Apple OSes Launch Secure Passkey Transfer with FIDO2

By Dan Goodin – Jun 12, 2025
Breaking the Lock-In: Why Cross-Platform Passkey Portability Matters
At WWDC this week, Apple unveiled a highly anticipated feature that addresses one of the most pressing usability and security challenges in modern authentication: the ability to import and export passkeys across devices, operating systems, and credential managers. Historically, passkeys—built on the FIDO2/WebAuthn standard—have offered superior protection against phishing and credential stuffing, but they’ve also tied users to specific ecosystems.
The Ecosystem Conundrum
Until now, passkey portability has been limited. A passkey created on macOS or iOS can sync via iCloud Keychain to other Apple devices, but it couldn’t be moved to a Windows PC, Android phone, or third-party vault like 1Password or Bitwarden. This situation frustrated users and fueled criticism that tech giants were using passkeys to lock people into their product lines. More critically, irreversible loss of a primary device risked permanent account lockout.
“People own their credentials and should have the flexibility to manage them where they choose,” says Apple’s WWDC narrator. “This feature gives people more control over their data and the choice of which credential manager they use.”

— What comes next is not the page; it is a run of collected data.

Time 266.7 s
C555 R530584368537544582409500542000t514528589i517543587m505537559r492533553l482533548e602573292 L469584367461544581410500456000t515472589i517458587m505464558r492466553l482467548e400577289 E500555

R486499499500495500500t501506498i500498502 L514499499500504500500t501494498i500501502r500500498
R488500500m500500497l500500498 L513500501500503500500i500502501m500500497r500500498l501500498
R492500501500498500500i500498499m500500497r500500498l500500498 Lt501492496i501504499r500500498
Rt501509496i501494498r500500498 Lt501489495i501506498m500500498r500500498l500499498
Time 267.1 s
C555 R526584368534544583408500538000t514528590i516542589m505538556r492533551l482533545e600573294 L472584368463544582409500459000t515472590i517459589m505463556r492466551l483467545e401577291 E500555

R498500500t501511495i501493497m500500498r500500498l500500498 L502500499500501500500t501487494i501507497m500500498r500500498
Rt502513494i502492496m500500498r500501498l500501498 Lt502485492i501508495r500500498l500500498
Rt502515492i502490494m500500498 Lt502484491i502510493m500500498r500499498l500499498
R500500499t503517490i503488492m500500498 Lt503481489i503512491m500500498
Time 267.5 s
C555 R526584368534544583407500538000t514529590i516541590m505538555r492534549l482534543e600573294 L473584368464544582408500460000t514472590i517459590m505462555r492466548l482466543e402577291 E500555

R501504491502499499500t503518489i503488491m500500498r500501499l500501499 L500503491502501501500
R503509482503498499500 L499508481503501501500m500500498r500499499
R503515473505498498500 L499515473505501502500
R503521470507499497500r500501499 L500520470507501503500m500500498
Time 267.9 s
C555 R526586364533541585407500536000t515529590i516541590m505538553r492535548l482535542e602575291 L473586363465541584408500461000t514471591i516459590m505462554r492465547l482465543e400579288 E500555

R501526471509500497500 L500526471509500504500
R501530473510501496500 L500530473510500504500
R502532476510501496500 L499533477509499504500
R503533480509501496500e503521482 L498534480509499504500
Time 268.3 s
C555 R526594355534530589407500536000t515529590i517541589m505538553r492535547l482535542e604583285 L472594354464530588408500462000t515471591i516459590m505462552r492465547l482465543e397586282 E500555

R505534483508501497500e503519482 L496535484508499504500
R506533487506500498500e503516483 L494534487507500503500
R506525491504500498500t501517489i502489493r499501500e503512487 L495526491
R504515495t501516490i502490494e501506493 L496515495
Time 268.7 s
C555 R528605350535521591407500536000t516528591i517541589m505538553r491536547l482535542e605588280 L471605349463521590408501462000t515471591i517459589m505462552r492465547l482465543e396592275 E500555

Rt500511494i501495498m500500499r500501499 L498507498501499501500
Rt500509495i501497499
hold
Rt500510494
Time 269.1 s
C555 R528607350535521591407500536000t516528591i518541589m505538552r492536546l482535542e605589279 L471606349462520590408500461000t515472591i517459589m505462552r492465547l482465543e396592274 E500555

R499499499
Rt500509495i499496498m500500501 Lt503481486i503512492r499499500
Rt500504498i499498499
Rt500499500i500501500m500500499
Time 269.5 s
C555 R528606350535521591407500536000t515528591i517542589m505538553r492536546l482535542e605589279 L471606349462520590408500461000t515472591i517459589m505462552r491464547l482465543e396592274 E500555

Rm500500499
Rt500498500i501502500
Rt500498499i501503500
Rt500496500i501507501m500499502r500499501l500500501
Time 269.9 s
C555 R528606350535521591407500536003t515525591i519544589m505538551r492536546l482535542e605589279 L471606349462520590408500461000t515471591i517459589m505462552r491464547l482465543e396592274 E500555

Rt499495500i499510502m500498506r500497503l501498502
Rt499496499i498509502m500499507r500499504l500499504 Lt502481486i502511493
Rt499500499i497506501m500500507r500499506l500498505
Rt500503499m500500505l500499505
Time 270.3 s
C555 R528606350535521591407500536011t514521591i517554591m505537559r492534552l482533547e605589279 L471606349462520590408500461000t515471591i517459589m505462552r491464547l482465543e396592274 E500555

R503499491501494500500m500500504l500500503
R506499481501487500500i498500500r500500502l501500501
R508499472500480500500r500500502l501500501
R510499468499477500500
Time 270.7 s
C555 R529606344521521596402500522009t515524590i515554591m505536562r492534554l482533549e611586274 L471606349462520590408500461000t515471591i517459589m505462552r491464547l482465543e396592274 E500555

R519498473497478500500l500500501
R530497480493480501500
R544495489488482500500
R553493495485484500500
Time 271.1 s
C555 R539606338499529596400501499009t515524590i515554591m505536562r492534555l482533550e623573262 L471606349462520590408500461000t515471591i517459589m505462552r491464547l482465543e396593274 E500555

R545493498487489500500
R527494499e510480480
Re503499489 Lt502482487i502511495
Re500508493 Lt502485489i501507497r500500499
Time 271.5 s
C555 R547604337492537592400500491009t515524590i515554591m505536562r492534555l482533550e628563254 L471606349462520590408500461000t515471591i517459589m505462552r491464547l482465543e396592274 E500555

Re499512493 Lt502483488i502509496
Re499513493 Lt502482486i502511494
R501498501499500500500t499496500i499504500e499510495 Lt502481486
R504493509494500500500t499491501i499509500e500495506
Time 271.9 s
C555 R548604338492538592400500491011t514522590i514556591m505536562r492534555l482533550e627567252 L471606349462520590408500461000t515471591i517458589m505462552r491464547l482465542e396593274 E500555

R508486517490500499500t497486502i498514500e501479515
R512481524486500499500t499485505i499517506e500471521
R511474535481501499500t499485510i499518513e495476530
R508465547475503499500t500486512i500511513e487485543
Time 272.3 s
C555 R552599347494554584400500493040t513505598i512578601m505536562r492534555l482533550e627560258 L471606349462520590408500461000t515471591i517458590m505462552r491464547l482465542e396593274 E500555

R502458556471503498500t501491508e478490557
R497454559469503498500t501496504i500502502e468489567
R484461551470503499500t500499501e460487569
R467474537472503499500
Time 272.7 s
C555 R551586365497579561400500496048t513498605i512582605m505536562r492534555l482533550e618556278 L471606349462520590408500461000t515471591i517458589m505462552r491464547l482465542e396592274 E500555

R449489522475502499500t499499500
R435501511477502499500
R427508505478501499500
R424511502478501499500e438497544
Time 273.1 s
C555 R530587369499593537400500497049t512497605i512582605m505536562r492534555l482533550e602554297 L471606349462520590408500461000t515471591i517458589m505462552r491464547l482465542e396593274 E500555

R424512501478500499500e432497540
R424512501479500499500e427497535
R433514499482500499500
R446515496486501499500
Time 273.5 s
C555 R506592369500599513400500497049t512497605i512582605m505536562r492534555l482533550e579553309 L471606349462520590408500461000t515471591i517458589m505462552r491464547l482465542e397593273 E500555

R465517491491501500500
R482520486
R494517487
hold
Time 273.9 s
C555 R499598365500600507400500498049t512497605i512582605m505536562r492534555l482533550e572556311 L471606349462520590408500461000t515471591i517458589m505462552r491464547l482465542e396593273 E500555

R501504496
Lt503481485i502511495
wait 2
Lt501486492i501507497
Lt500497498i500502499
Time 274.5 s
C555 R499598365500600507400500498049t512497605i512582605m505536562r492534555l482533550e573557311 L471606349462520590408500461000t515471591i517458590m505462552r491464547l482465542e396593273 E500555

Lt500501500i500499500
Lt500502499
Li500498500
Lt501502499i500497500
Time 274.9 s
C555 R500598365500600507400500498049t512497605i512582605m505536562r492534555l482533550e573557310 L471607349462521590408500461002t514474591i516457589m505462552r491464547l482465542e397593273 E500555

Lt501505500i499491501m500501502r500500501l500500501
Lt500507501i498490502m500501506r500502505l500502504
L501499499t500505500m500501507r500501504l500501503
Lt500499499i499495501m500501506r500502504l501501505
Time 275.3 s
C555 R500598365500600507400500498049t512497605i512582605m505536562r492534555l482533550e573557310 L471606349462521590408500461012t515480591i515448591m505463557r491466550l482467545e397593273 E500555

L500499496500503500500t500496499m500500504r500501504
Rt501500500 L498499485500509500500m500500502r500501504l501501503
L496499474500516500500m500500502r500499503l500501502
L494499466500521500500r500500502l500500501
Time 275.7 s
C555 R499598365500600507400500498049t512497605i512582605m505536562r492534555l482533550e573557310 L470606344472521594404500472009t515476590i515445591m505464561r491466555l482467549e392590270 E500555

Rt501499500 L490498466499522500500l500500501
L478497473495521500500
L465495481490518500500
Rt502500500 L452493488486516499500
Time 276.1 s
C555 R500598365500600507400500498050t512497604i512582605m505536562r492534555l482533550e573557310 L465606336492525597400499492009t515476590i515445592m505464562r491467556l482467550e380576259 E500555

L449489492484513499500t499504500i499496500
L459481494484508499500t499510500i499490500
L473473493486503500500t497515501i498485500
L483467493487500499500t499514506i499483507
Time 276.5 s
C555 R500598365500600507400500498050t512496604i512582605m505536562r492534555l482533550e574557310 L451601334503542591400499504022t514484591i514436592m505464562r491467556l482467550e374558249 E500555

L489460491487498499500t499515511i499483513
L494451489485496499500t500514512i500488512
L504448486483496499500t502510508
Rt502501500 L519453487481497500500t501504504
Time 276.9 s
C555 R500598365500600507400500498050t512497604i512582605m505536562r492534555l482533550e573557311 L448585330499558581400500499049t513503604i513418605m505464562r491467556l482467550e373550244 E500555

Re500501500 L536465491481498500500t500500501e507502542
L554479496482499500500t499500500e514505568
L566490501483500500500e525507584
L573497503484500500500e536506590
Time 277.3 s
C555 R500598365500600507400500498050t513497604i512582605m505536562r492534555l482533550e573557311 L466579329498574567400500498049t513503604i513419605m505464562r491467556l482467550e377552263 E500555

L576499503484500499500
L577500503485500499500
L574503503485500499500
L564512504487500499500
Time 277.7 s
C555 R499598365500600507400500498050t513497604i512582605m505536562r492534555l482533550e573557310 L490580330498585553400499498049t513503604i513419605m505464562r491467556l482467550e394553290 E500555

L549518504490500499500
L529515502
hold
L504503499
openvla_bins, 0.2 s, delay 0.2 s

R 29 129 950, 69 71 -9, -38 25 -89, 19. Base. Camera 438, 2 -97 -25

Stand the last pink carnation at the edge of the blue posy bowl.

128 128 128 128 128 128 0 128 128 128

Technical Architecture of Passkey Transfer
Under the hood, Apple’s solution leverages a FIDO Alliance–backed data schema and secure local authentication APIs to ensure zero exposure of unencrypted secrets.
- Data Schema: Uses CBOR (Concise Binary Object Representation) and COSE (CBOR Object Signing and Encryption) to pack credentials—passkeys, passwords, TOTP codes—into a standardized, cryptographically protected container.
- Secure Enclave Integration: Private keys remain bound to the device’s Secure Enclave or Trusted Execution Environment. Exfiltration is impossible, even when transferring.
- User-Initiated Handshake: Transfers are triggered by Face ID, Touch ID, or a passcode prompt. A short-range BLE or peer-to-peer Wi-Fi link authenticates the target app before data exchange.
- No Disk Footprint: Unlike CSV/JSON exports, no intermediate files are ever written to disk. The payload is streamed directly between apps in memory.
Developer Integration Guide
For app and credential manager developers, Apple will expose new APIs in AuthenticationServices.framework:
- ASPasskeyExportRequest: Initialize a transfer session, enumerate stored passkeys and credentials.
- ASPasskeyImportHandler: Register your app as a recipient of inbound passkeys, validating schemas and attestation statements.
- LocalAuthentication Prompt: Hook into Face ID/Touch ID prompts to confirm user consent.
Early adopters like 1Password and Dashlane have already integrated beta support; Microsoft has signaled plans to bring similar import/export tools to Windows 11 this fall, while Google’s Android 14 preview shows experimental FIDO2 data-schema handling.
Security Implications and Expert Opinions
Security researchers applaud the move. Dr. Emma Carr of the Institute for Security and Resilience Studies notes:
“Standardizing the passkey format and securing it with proven CBOR/COSE encryption eliminates many manual steps that historically weakened credential migrations. This greatly reduces attack surface.”
Analysts at Gartner predict that by 2026, 75% of enterprise IAM (Identity and Access Management) solutions will rely on cross-platform passkey interoperability, up from under 10% today.
Future Outlook and Industry Adoption
The FIDO Alliance’s latest newsletter lists more than 30 vendors—from Okta and NordPass to Devolutions—actively testing the new schema. Microsoft and Google are expected to finalize their own workflows before year-end, promising truly ecosystem-agnostic passkey mobility.
For end users, the era of “password islands” is ending. As more platforms adopt these open standards, migrating credentials will become as effortless as sending an AirDrop photo. The result: stronger security with no compromise in convenience.